By Dave Waddell
Desperate to get help for his mentally ill son, journalist Pete Earley told Chicoans Saturday he did things he never thought he’d do.
Earley said he lied about what his son had said, violated his own professional ethics by threatening to summon feared investigative reporter Mike Wallace of “60 Minutes” TV fame, and “literally went out and grabbed a doctor” from a crowded emergency room hallway to evaluate his delusional son.
Eventually, Earley’s wife advised him that he couldn’t help his son, Kevin, as a parent, but that he could as a journalist. “For once, I listened to her,” Earley said.
The product was his 2007 book, “Crazy: A Father’s Search Through America’s Mental Health Madness,” a finalist for a Pulitzer Prize. Earley, a former Washington Post reporter and author of 15 books, writes a weekly blog about mental health. The National Alliance on Mental Illness (NAMI) of Butte County brought Earley to Chico, and he spoke May 5 to about 75 people at Sierra Nevada’s Big Room, bringing some to tears.
“Recovery is possible; I’ve seen it with my own eyes,” Earley said. “But these illnesses are like cancer, and not everyone gets healthy.”
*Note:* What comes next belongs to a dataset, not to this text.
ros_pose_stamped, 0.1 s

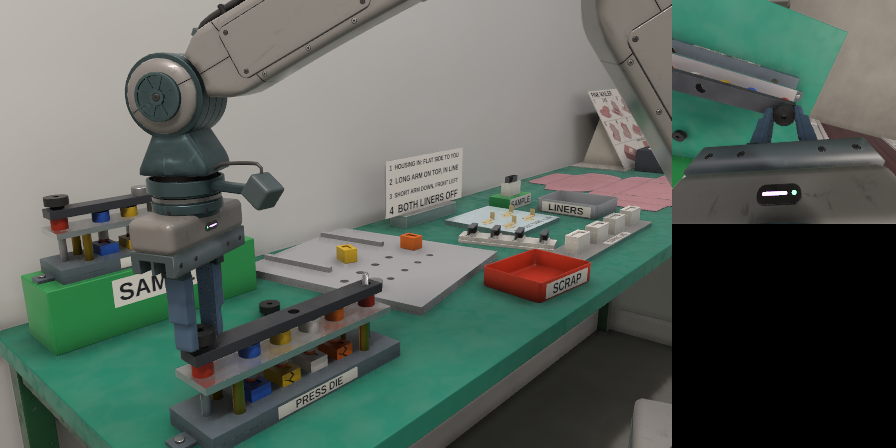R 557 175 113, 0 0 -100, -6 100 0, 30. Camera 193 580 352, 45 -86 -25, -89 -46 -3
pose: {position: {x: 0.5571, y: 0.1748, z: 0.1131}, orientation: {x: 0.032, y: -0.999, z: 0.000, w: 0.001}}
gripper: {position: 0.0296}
Earley commented – at least indirectly — on a couple of issues in the news locally.
Asked during an audience question-and-answer period about “Laura’s Law,” a state law that allows for court-ordered assisted outpatient treatment that NAMI is promoting for adoption in Butte County, Earley came across as ambivalent.
“Laura’s Law in some cases can force (people into) treatment, or in other cases turn them off,” he said.
Earley also poked fun at police in Fairfax County, Va., where he resides, for having a mobile crisis unit that’s in operation only during daytime hours.
“Who has a mental health breakdown from 8 to 6?” asked Earley, to laughter from the audience.
The Chico Police Department and Butte County Behavioral Health recently started a pilot mobile crisis team that operates on a similar schedule to Fairfax.
Among the pieces of advice Earley gave to the parents of mentally ill children was to “speak up and participate in the process.” Earley noted that while Kevin had some doctors who helped his son immeasurably, there were a couple of others “who about killed him.”
He also called on family members to recognize that while they are suffering from a loved one’s mental illness, that pain “does not compare with what that person is going through.”
Prior to showing a video that featured his son, Earley noted that Kevin had been arrested three times and hospitalized on five occasions. Once, after finding Kevin shot by a stun gun and hogtied by police, Earley admitted feeling that “it’d be better if he’d never been born.”
Yet today Kevin is completing graduate school while working as a “peer support recovery specialist” helping others living with mental illness in Fairfax.
“My goal is to make their lives better,” Kevin says in the video, which also shows off his skills as a rap musician, his words sometimes carrying a forceful mental health message.
Dave Waddell is news director at ChicoSol.
Thanks for the great article Dave. The biggest barrier to the mentally ill recovering, in my opinion, has been the underfunding in California of psychiatric beds and outpatient Treatment slots. Additionally, the cost of running County operated behavioral health programs is simply too high. It may have been a good idea to develop California’s mental health system at the county level in 1969 when the LPS Act was implemented and we did not have enough trained mental health professionals but that is no longer the case. Both private and public Behavioral Health resources must come to the table to design a cost-effective program to meet the need in Butte County.